I want to upgrade a 2005 db to 2008, using 2008 Sql Server Mgt Studio to do so, and getting the warning at the end. Questions:
As an aside, my only real motivation to bother is that the datetime type has become a problem. What did people do when they needed a date earlier than the 18th century before date and datetime2 came along??
SQL Server Agent does not appear to be running on the destination server. If SQL Server Agent is not running on the destination server, Copy Database Wizard will not function properly. Do you want to continue?
Microsoft SQL Server Agent must be running as a service in order to automate administrative tasks. For more information, see Configure SQL Server Agent. Object Explorer only displays the SQL Server Agent node if you have permission to use it.
Answer. The SQL Server Agent might keep stopping, but the SQL Server service remains operational. The only way to correct the issue is to rebuild the master database by rerunning the SQL Server Setup utility. If you require assistance on this process, you need to engage Microsoft support.
SQL Server Agent is a Microsoft Windows service that runs scheduled administrative tasks that are called jobs.
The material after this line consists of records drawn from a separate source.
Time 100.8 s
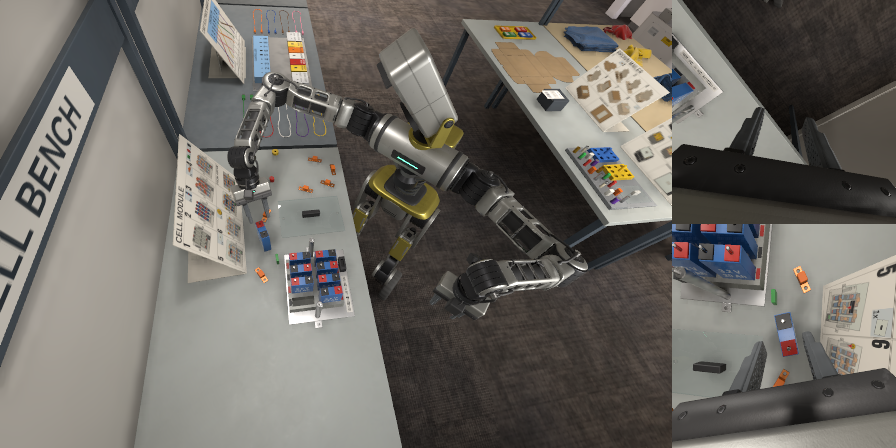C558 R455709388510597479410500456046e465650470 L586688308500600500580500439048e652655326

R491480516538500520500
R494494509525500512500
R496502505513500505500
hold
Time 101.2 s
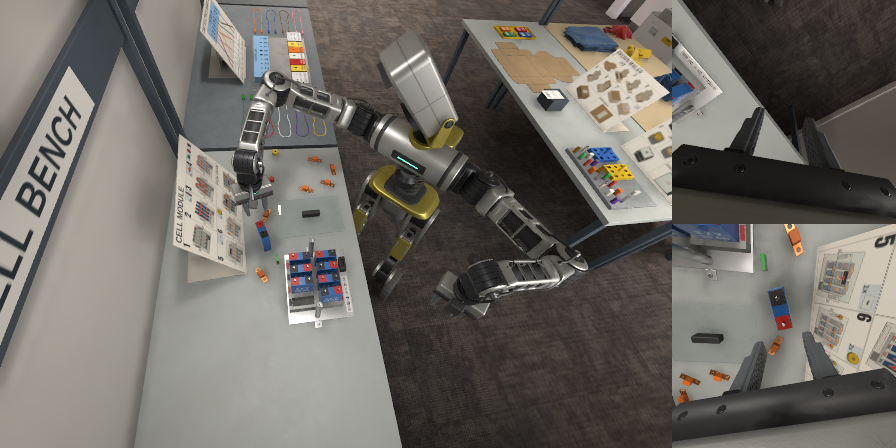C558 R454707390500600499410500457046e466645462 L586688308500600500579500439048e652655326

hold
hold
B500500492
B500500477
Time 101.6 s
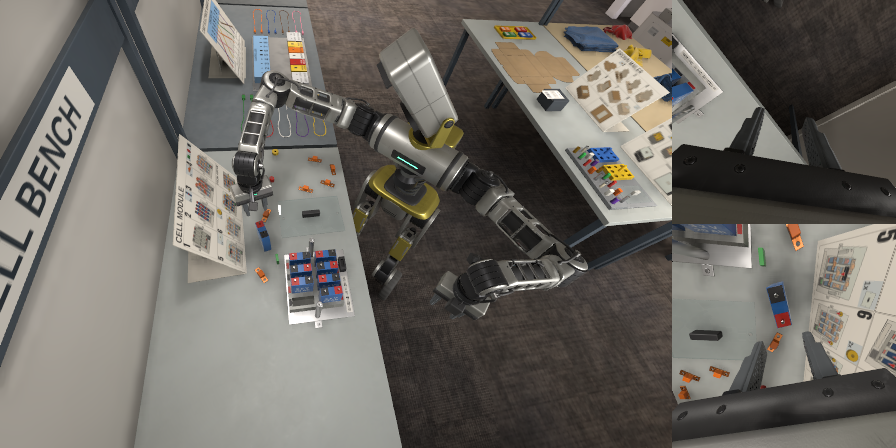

You can use SQL Server Agent to run T-SQL jobs to rebuild indexes, run corruption checks, and aggregate data in a SQL Server DB instance.
The SQL Server Agent node can be located in the root node when using Object Explorer. If you expand this node, you will also see other related items to SQL Server Agent.
try :
start-> run->services.msc
search for the sql server agent and see if it has started
What did people do when they needed a date earlier than the 18th century before date and datetime2 came along??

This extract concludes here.